Matahari berjalan begitu cepat, sejenak saja sudah hampir tepat di atas kepalaku. Panasnya tak terasa begitu menyengat, karena semilir angin yang lewat menyejukkan sekeliling dan membawa beberapa daun maple itu ikut melayang bersamanya. Ellena, ada satu yang sempat lupa kau bawa pergi kala itu, secarik kertas bertuliskan puisi yang kutemukan tergeletak di lantai bawah meja sebelum akhirnya aku sadari itu milikmu. Aku tau semenjak dahulu kau memang senang sekali merangkai sajak-sajak indah, tapi kau enggan menunjukannya padaku. Bahkan, seisi rumah tak pernah menyadarinya, termasuk ayah dan ibumu. Meskipun banyak sekali rangkai kata yang kau persembahkan untuknya. Kau tau Ellena, aku selalu menyanjung setiap aksara yang kau buat itu. Yang diam-diam aku baca tanpa sepengetahuamu. Sajak tentang waktu adalah satu dari sekian karyamu yang paling aku senangi. Namun, sedari dulu aku begitu kelu untuk mengutara lewat sajak. Dulu, pikirku sajak hanya kata-kata yang tinggal kata tanpa arti apa-apa. Sebelum akhirnya aku membaca seluruh sajakmu yang bukan sekedar kau tulis, tapi ia hidup bersamamu. Menjadi kehidupan.
Mentari terus saja bergeser, merendah tanpa kesombongan. Sama halnya denganmu, Ellena. Hiruk-pikuk kehidupan masih terasa seiring orang-orang turut mengasing pulang ke rumahnya masing-masing. Di tepian sungai ini tertinggal beberapa orang saja. Di sudut utara, nampak seseorang tengah memasang umpan pada mata kail pancing dan melemparkannya pada arus sungai. Sementara, di bawah pohon maple yang tengah berguguran, ada seorang perempuan cantik dengan busana khas Jepang tengah berpose menjadi model foto. Sementara aku, masih terduduk diam menikmati akhir pekan yang sebentar lagi akan berganti senin. Pekan yang akan datang pasti tengah kau nantikan, benarkan Ellena. Apa yang ingin kau lakukan hari esok, bekerja atau membuat sajak di taman rumah. Suaramu tak terdengarkan jelas, dihamburkan oleh suasana hari yang hampir habis. Mentari yang menggeliat hendak beranjak menenggelamkan diri ke bumi menjadikannya langit jingga kemerah-merahan dengan siluet yang memanjakan matamu.
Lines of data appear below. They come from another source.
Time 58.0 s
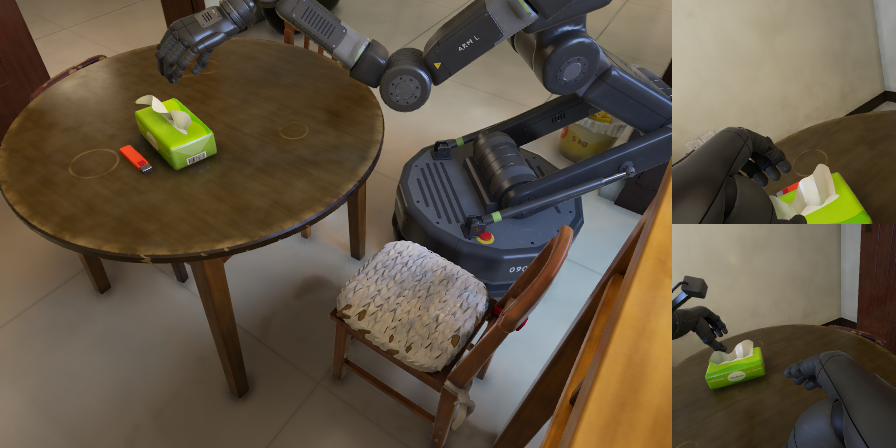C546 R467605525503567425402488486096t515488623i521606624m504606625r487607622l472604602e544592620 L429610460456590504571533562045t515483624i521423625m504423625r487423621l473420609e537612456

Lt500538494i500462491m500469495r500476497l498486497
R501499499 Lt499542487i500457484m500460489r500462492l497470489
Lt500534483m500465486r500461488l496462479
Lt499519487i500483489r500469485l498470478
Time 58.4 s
Senja seakan melambaikan sampai jumpa pada pertemuan hari ini, akankah kau juga akan kembali Ellena, bersama fajar esok hari? Barangkali kau masih ingat aku, jika tidak pun, aku yang masih mengingatmu. Sampai jumpa pada perjumpaan mimpi Ellena. Agaknya malam akan turut menghangatkan penatmu selepas apa yang telah kau lalui hari ini. Dan aku, akan menyampaikan sampai jumpa pada setiap perjumpaan hari dengan esok lagi.